AI assurance is a nascent industry and standards and norms are still emerging. Our research found there are currently notable differences in the way AI assurance is understood across different sectors within the UK and different jurisdictions internationally. 

Though we are unlikely to see all actors conform to the use of standardised language in the near future, we require common understanding to enable effective communication between different actors in the ecosystem in the interim.  

To aid this common understanding, DSIT is developing a Terminology Tool for Responsible AI, which will define key terminology used in the UK and other jurisdictions and the relationships between them. The Tool will help industry and assurance service providers to navigate key concepts and terms in different AI governance frameworks to communicate effectively with consumers and trading partners within the UK and other jurisdictions, supporting the growth of the UK’s AI assurance market. 

We have already started working with the US National Institute for Standards and Technology (NIST) and the UK’s National Physical Laboratory (NPL) to develop this tool to aid interoperability across UK-US governance frameworks. The US has the largest AI market in the world and is a world leader in responsible AI, already committing to work with UK government to advance global AI safety. By promoting common understanding between our AI governance regimes, the tool provides an exciting opportunity to help unlock the commercial potential of the US market and further strengthen our governments’ shared ambitions to drive the responsible and trustworthy use of AI.   

Longer term, we envisage the tool acting as a global point of reference on terminology for responsible AI. We are considering ways to expand its scope to incorporate terminology from other countries and make it accessible to industry and assurance service providers all over the world, including ensuring the tool is aligned with the OECD’s AI Principles and other interoperable frameworks. 

Spotlight on supporting initiatives: Sector-specific guidance

To aid common understanding of AI assurance within different sectors of the UK economy, DSIT is developing sector-specific guidance focusing on assurance good practice. Recognising that assurance is understood and used differently in different sectors, this guidance will set out how tools for responsible AI can manage the risks associated with AI and help to build trust, translating the UK’s AI assurance framework into sector-specific recommendations to drive adoption of AI assurance across UK industry. The guidance will be aimed at a non-technical audience, including organisations without a comprehensive 
AI strategy. 

We published the first piece of guidance for companies procuring and deploying AI for recruitment in March 2024 and will publish subsequent guidance for other sectors — including financial services — in the near future. 

Conclusion 

This report explored opportunities to further grow the UK’s AI assurance market and outlined the targeted actions UK government will take to drive demand, increase third-party supply, and ensure the interoperability of AI assurance. The UK government is committed to continuing to support the development of an effective AI assurance ecosystem. 

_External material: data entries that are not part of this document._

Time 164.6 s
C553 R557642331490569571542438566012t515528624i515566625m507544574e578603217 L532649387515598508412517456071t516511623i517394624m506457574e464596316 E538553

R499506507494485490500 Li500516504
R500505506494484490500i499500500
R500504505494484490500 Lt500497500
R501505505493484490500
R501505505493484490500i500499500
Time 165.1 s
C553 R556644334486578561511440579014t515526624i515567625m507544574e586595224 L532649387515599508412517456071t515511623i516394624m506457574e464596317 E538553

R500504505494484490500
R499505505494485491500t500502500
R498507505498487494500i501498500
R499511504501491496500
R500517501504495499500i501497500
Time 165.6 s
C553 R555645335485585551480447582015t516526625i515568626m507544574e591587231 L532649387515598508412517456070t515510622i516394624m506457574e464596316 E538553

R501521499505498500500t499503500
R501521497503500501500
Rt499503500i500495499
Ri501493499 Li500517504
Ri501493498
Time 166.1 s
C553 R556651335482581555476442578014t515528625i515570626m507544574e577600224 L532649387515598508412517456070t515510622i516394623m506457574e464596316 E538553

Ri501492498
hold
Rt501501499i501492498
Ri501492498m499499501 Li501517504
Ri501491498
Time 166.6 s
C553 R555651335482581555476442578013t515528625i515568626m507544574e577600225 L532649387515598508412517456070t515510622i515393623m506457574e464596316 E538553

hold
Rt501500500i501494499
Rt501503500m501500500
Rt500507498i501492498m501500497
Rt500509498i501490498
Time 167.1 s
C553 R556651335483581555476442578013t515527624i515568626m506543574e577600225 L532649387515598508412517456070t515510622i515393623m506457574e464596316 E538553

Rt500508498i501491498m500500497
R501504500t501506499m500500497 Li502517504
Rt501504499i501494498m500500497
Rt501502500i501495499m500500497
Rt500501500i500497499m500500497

However, we cannot deliver the actions outlined in this report alone and collective action is required among actors across the AI assurance ecosystem. We welcome organisations with ideas or opportunities for future collaboration, insights or resources to share.  

To get in touch, email us at ai-assurance@dsit.gov.uk.  

Together, we can drive the growth of this emerging industry and help to ensure the safe, equitable and responsible development and deployment of AI.